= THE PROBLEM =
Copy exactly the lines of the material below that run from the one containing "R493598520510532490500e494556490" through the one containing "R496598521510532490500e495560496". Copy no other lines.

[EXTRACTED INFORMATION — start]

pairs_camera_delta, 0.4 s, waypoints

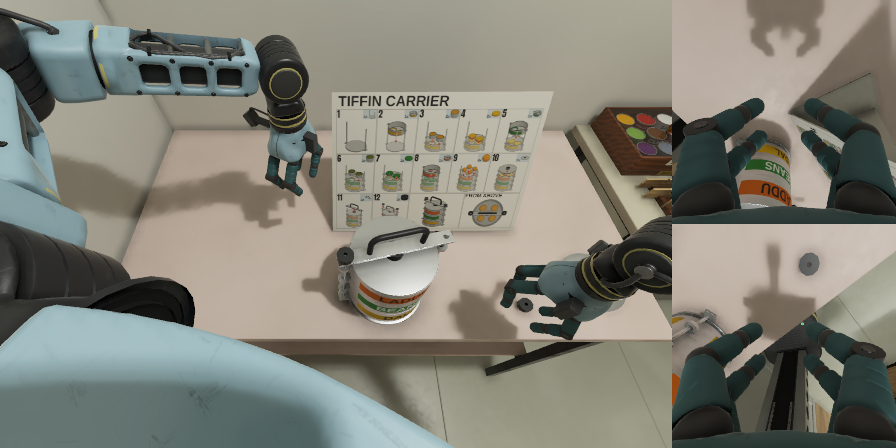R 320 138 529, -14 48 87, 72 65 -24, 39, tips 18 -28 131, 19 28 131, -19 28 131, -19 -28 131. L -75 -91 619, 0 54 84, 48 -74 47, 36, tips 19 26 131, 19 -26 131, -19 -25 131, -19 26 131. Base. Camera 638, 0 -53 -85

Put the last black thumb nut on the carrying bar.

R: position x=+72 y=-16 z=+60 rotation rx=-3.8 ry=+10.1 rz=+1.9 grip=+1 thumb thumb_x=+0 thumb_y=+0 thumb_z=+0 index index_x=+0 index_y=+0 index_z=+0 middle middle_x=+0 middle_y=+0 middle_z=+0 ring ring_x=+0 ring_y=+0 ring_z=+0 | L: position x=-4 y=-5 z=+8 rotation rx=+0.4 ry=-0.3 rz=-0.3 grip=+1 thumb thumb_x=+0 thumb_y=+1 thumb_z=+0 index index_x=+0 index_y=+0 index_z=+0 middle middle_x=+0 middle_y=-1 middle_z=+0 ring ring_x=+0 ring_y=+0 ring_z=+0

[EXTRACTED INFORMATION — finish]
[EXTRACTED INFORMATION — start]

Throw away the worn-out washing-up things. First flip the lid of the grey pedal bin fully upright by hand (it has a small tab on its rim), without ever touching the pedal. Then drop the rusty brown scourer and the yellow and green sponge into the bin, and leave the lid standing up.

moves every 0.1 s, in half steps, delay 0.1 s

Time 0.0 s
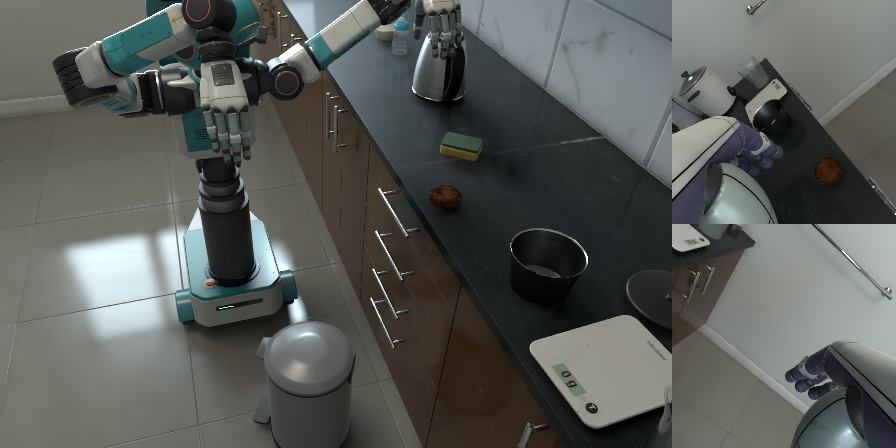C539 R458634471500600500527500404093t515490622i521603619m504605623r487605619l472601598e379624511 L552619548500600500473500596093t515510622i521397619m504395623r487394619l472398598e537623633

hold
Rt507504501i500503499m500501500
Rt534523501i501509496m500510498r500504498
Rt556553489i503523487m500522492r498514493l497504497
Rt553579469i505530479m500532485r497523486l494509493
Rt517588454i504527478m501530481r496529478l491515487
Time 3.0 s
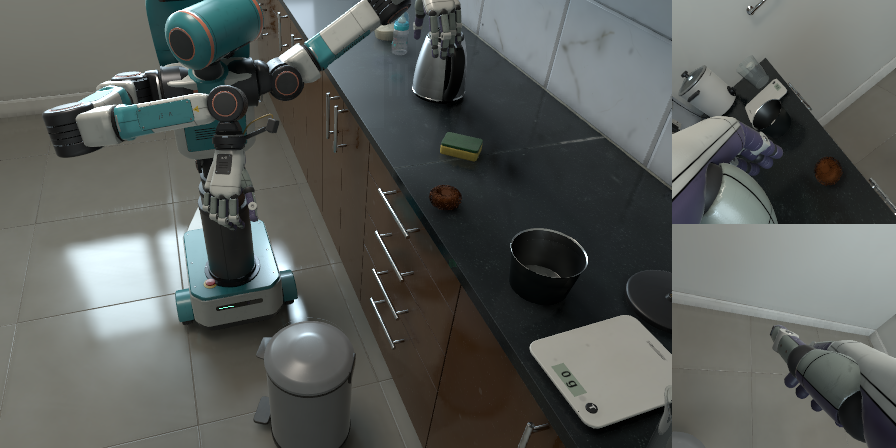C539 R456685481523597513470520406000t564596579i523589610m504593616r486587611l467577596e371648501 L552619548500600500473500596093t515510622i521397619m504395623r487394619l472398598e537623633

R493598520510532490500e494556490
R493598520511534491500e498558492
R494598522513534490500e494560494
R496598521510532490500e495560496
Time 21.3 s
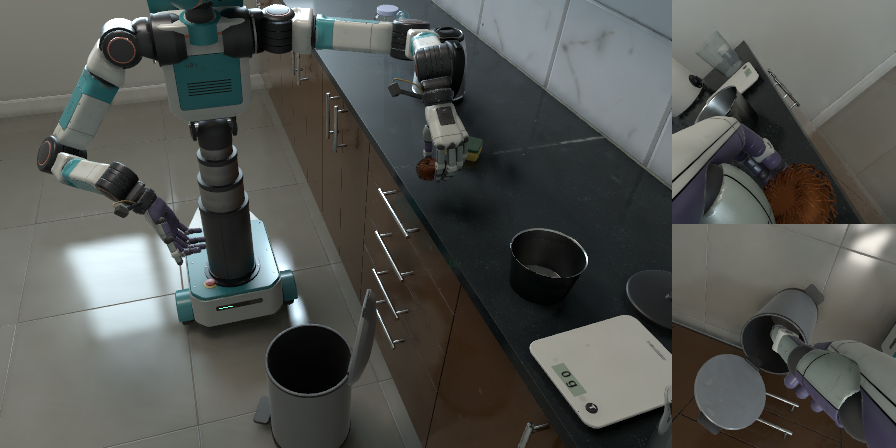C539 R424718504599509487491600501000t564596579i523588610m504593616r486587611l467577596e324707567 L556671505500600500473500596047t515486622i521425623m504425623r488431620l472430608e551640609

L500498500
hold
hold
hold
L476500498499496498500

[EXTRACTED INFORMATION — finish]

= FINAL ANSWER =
R493598520510532490500e494556490
R493598520511534491500e498558492
R494598522513534490500e494560494
R496598521510532490500e495560496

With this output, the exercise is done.